A portion of the book deals with “appearances” of Mary, the mother of Jesus, over a several week period in a small Ukranian village in 1987. Terelya was out of prison by then and took part in observing the visions. He went into considerable detail about these.

My wife and I read the book aloud in the evenings, taking about a month to complete it (with a few interruptions). I’m glad we did. It was unexpectedly timely due to the current war in Ukraine, and it told us a piece of history we had no idea of. Learning new things while being entertained is a good thing.

The book, published in 1991, is likely out of print. But it is worth the read if you can find it. I give it 4-stars, it losing one star due to what I consider an overabundance of placenames without providing a map to give at least a basic idea where places were. Alas, the book is not a keeper. We are going to give it away to a Catholic relative, and hope they, in turn, pass it on to someone who will enjoy it.

August Progress, September Goals

New month, time for a progress report and new goals. First, the progress report. Here are the goals I posted at the beginning of August.

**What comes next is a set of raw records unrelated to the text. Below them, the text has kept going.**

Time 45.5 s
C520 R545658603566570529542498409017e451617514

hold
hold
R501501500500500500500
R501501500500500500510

  • Attend three writing group meetings in person. This includes making the presentation at one on Aug 9. Done. My presentation went very well, I think.
  • Blog twice a week, Monday and Friday. I think I missed one day, my first complete miss in a long time. With all that was going on, that wasn’t too bad.
  • Write at least two more chapters in The Key To Time TravelI did not complete this. I worked on one chapter, and got it mostly done in first draft.
  • Write at least two more episodes of Tales Of A Vagabond. I still don’t know what I will do with this. I need to get a little more into it before I can assess if this is a viable item for Kindle Vella. I worked on TOAV, perhaps a little more than I should have. I have completed five episodes. Now to see how I can program this, how many episodes out. At the moment, I’m thinking of setting it aside and get on other projects.
  • Continue to program the next Bible study. The tentative title is Death Kindly Stopped For MeI have now prepared lesson notes for three of the seven lessons in this series. I feel good enough about it that I can definitely schedule it to start in October. Now I need to make a trailer for it. Oops, that goals, not progress.
  • Do some marketing of There’s No Such Thing As Time Travel. Also need to close a couple of sales of this. I did a little marketing on this, but not much. Closed two sales.

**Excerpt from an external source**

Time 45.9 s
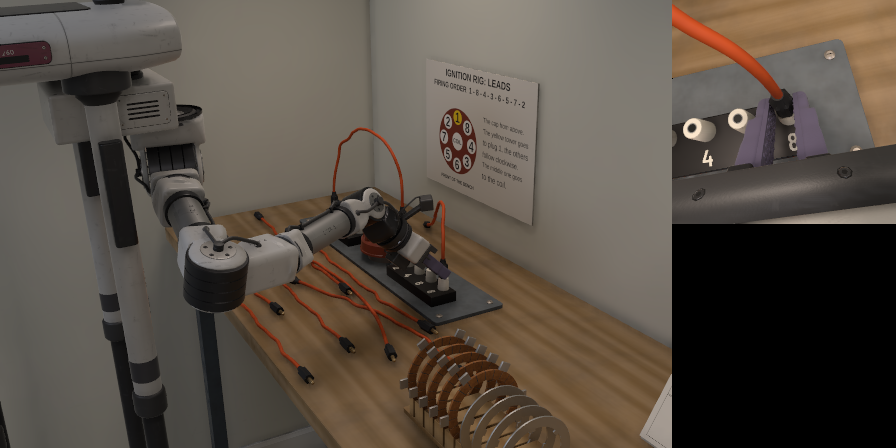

So it was a so-so month. I’m not unhappy with it. I gave a lot of time to my paper files digitalization project, and likely will be doing that for a few months. That cuts into my writing time.

On to September.

  • Attend 3 writers group meetings, all in person, including making a presentation at the NW Arkansas Letter Writers Society on 9/13.
  • Blog twice a week on Monday and Friday, as always.
  • Concentrate my limited writing time on The Key To Time Travel. I won’t put a word or chapter goal. I’m in the middle of Chapter 2 currently.
  • Figure out how to make a trailer for my Bible study, Death Kindly Stopped For Me. It will be a simple trailer, but lots to study to make it happen.
  • Hopefully, get back to work on the two Bible studies I set aside a couple of months ago. One needs only an introduction and maybe 1,000 more words in the narrative to be finished. The other I estimate at 70 percent finished. Sure would be nice to find an hour here and there to work on them.

I think that’s it. Possibly more than I can accomplish, but it’s something to shoot for.

July Progress, August Goals

First of the month. Time to review progress last month and set some goals for August. That means return to my environmental series will be delayed one more post.

First, the goals I set at the beginning of the month. They were not ambitious goals.

  • Get back on the two Bible studies I’ve set aside to complete other things. I’d love to set a goal of finishing them by the end of the month, but I think that’s too ambitious. Let me instead say to work on them in at least 10 writing sessions. I believe I worked on the Bible studies only one day. Life circumstances and changed writing interests resulted in my not being able to focus on this.
  • Attend three writers meetings, all in-person. Did this. They were three good meetings.
  • Blog twice a week on Monday and Friday. Might be a challenge with the grandkids here. Did this. Maybe a couple of posts weren’t the best.
  • Work on the programming of the next Bible study. I’ll post about it at some point. I did manage to have a couple of good sessions on this. I’m not as far along as I wanted to be, but at least I made progress.
  • Not originally a goal, but something I worked on was the next book in The Forest Throne series, tentatively titled The Key To Time Travel. I did this because the grandkids were here, and they were interested in getting started on it.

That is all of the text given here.